Начались испытательные полеты с биоуправлением. Первые опыты
проводились еще в 70-х годах прошлого века. Налаживали связь между нервной
системой испытателя и управляемым устройством. Посредник - электронная
машина. Повинуясь желанию человека, без прикосновения рук, работали
послушные механизмы. Неспециалистам это казалось чудом. Специалисты
солидно объясняли, что никто не видит ничего чудесного в подчинении нашим
желаниям мышц тела. Биотоки - точно адресованные электрические импульсы -
бегут от мозга, заставляя нас ходить, вставать, садиться, жевать, писать
или строить глазки девушке на сиденье напротив. Поставьте на место мышц
чувствительные механизмы - вот вам и биоуправление...

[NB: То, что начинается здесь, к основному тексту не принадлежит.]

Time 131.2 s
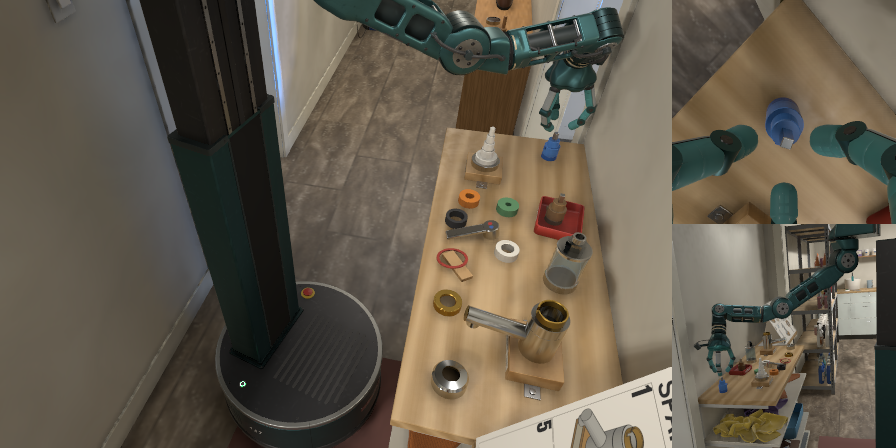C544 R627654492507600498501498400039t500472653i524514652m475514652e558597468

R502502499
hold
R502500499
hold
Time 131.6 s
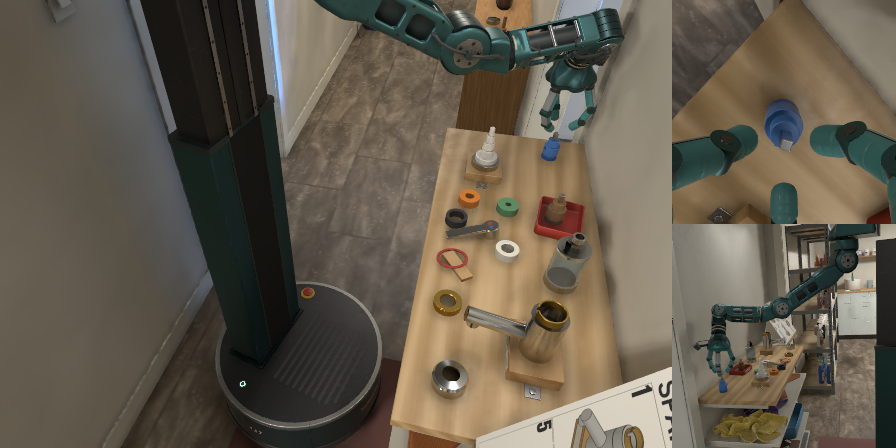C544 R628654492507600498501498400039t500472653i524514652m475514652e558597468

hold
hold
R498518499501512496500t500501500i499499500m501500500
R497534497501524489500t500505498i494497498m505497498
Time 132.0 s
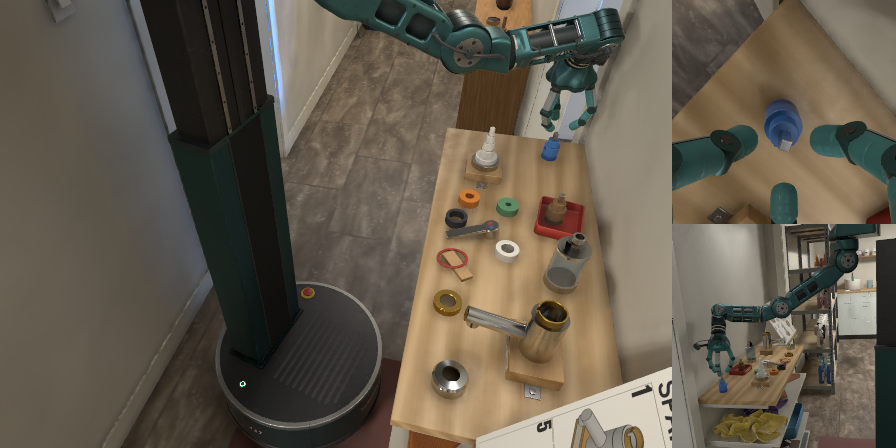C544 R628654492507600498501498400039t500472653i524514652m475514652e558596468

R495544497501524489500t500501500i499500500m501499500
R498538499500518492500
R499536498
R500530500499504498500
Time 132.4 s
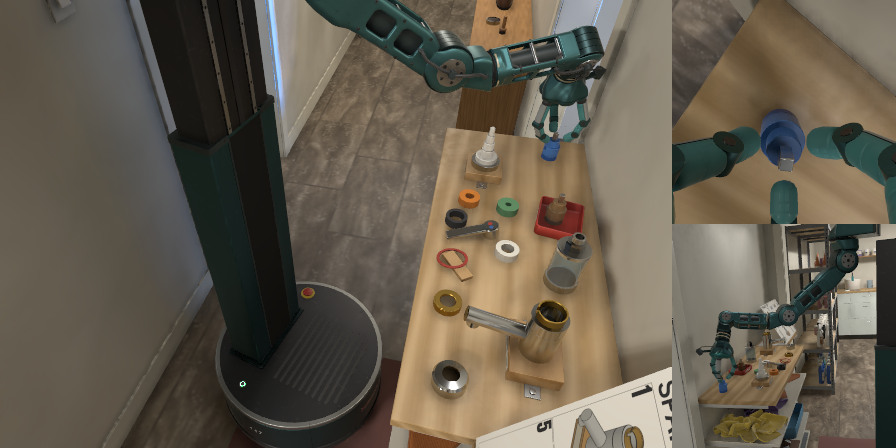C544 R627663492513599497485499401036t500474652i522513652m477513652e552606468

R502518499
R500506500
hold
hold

Одним из первых попробовал подняться в ракете, лишенной пульта
управления, космонавт Муреш. Два его предшественника без всяких
приключений стартовали с астероида и несколько раз облетели вокруг него,
одним усилием мысли выполняя сложные маневры. А вот у Муреша начались
"сюрпризы"...
Вообще-то он был непростым парнем, Пол Муреш, американец венгерского
происхождения, потомок одной из уважаемых "космических" фамилий США, слава
которой зародилась в 1990-х годах, во время полетов семейства челночных
кораблей. Дядя Пола, человек суровый и своеобразный, любивший вздыхать и
жаловаться, что родился на триста лет позже "своего времени", имел
довольно необычные убеждения. Он был опытным и заслуженным пилотом, но
почему-то призывал своих коллег и учеников "не слишком доверять технике".
"Ну и что из того, что мы утюжим пустоту и под ногами у нас сто тысяч
лошадиных сил?" - говаривал старый Лайош смешливым юнцам из пополнения.

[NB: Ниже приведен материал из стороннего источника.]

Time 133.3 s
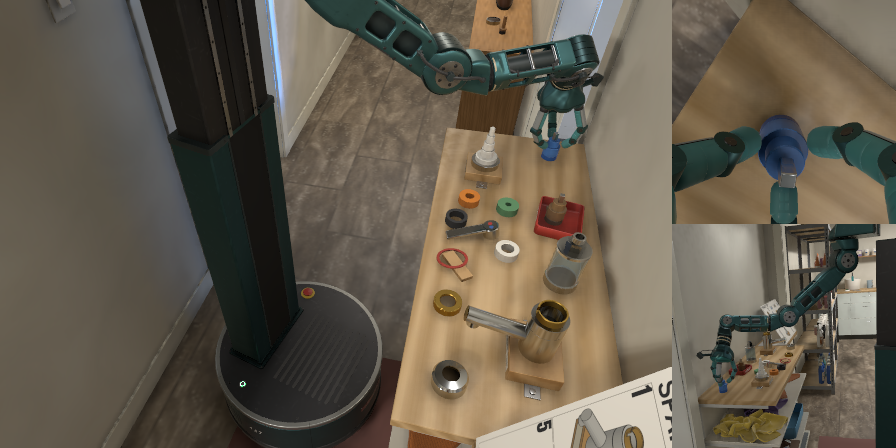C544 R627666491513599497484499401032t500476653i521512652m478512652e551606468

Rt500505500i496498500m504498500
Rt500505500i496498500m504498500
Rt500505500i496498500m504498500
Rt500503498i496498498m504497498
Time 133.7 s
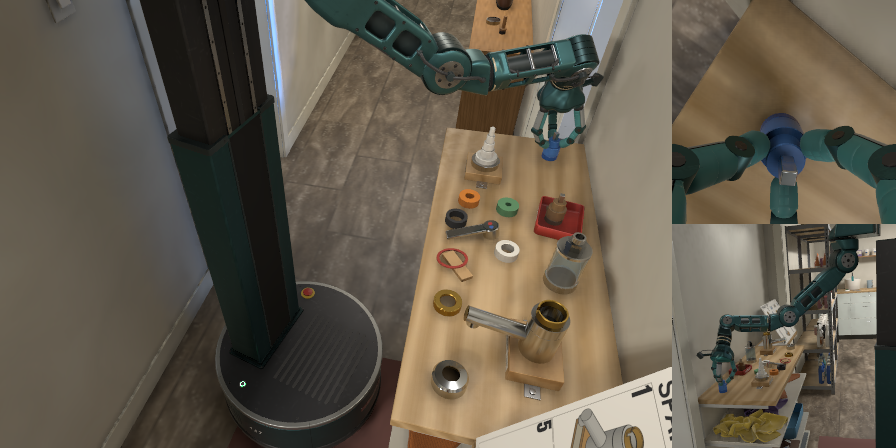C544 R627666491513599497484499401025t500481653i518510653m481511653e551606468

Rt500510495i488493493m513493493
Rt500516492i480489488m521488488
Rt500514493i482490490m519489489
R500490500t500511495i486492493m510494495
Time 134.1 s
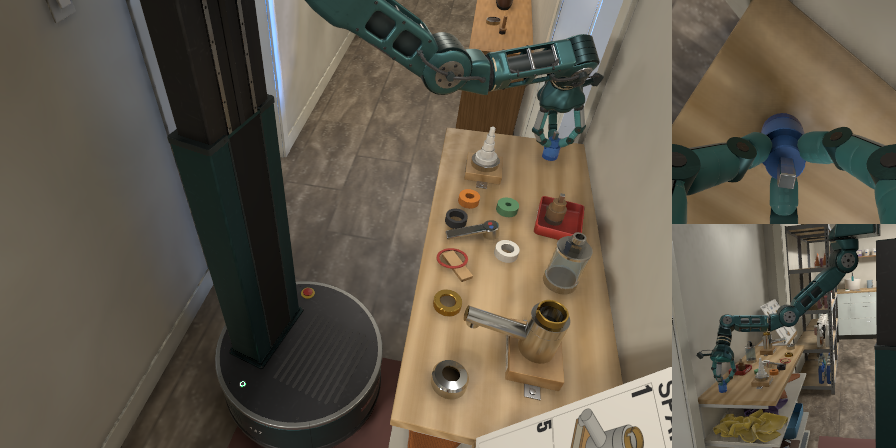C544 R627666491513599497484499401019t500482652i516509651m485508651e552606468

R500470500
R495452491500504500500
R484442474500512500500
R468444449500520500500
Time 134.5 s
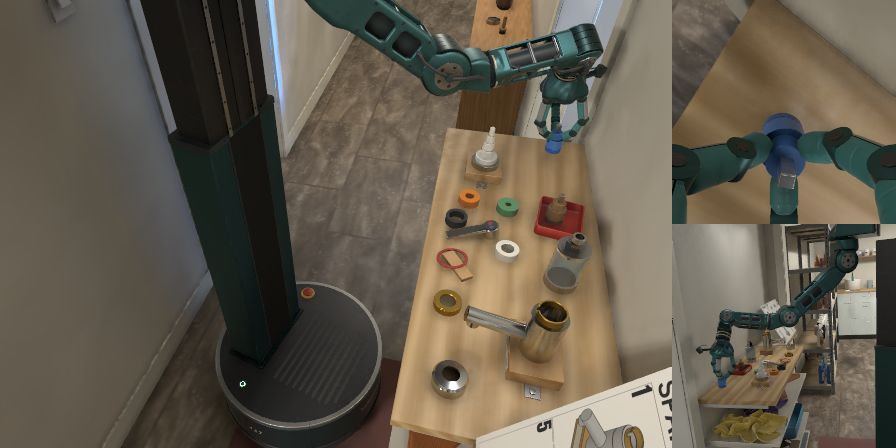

"Все равно мы ничем не отличаемся от матросов какой-нибудь колумбовой
"Ниньи" или "Пинты". Только что руки не обдираем канатами. А жаль, лучше
бы обдирали. Это делает из хлюпиков мужчин. Впрочем, если у вас на полном
ходу откажет подача кислорода или начнется вибрация, веселья будет
побольше, чем у испанцев на пути в Новый Свет..." Дядя не уважал
электронику: "Вы мне не говорите про медлительность человеческих реакций;
где-нибудь в сече с турками мой прапрадед соображал скорее, чем ваши
компьютеры, иначе остался бы без головы..." Не жаловал он также
психофизиологический контроль и вообще медицину. "Подумаешь, насморк у
тебя или переел с вечера! Машина предполетного осмотра, видите ли,
забраковала... А что она понимает, рухлядь? Может, у тебя желание и воля в
сто раз больше, чем у самого здорового, и ты, сцепив зубы, пойдешь вперед
там, где он захнычет и попросится домой. Этого машине никогда не понять.

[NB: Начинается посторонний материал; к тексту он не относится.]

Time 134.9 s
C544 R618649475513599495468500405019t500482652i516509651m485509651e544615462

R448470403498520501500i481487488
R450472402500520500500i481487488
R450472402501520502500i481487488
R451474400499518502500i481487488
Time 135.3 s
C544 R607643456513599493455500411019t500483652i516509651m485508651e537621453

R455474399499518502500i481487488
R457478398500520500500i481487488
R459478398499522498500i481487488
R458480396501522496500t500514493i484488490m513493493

Она бы того же Колумба или, скажем, Магеллана не допустила бы к плаванию
из-за гнилого зуба..."
Взгляды ворчливого Лайоша перенял его младший брат - отец Пола и,
наконец, сам Пол. Оттого, поднявшись на ракете, испытатель решил, по его
собственному выражению, "поводить машину за нос", доказать, что человек
все равно умнее...
С этой целью Пол скомандовал кораблю сделать достаточно крутой
разворот, а когда ракета беспрекословно подчинилась, вдруг мысленно
нарисовал прямую линию полета. Стальные стены ощутимо вздрогнули. Муреш
почувствовал легкое покалывание на запястьях, там, где к его коже были
приклеены датчики машины, преобразовывавшей биотоки. Тем не менее упрямый
пилот снова "предложил" ракете немедленно прекратить разворот и двигаться
прямо. На этот раз корабль даже "ухом не повел", зато Пола изрядно
тряхнуло током. Крепко выругав автоматику, он волей-неволей завершил
маневр.
Вдоволь посмеявшись над рассказом Муреша, кибернетики признались ему
в небольшом подвохе. Испытателей не посвящали в тонкости схемы обратной
связи, предпочитали, чтобы пилоты все постигли самостоятельно. (Это тоже
предложила Марина, неистощимая на выдумку в деле различных тестов и
проверок своих подопечных.) Датчики, снимавшие картину биотоков, бегущих
от мозга, передавали ее весьма коварному микрокомпьютеру. Если желание
пилота не выходило за пределы возможностей корабля, машинка, работая в
качестве приемного устройства, посылала импульс главной ЭВМ ракеты. Если
космонавт требовал чего-то нелепого, недопустимого или разрушительного,
электронный страж отвечал ему разрядом, так сказать, приводил в чувство.
Чем больше было отклонение от нормы, тем сильнее становился разряд, вплоть
до весьма болезненного. Пилота, потерявшего сознание, такой "укол" мигом
оживлял; кроме того, достигнув определенной силы, тревожный сигнал
транслировался в центр управления полетом.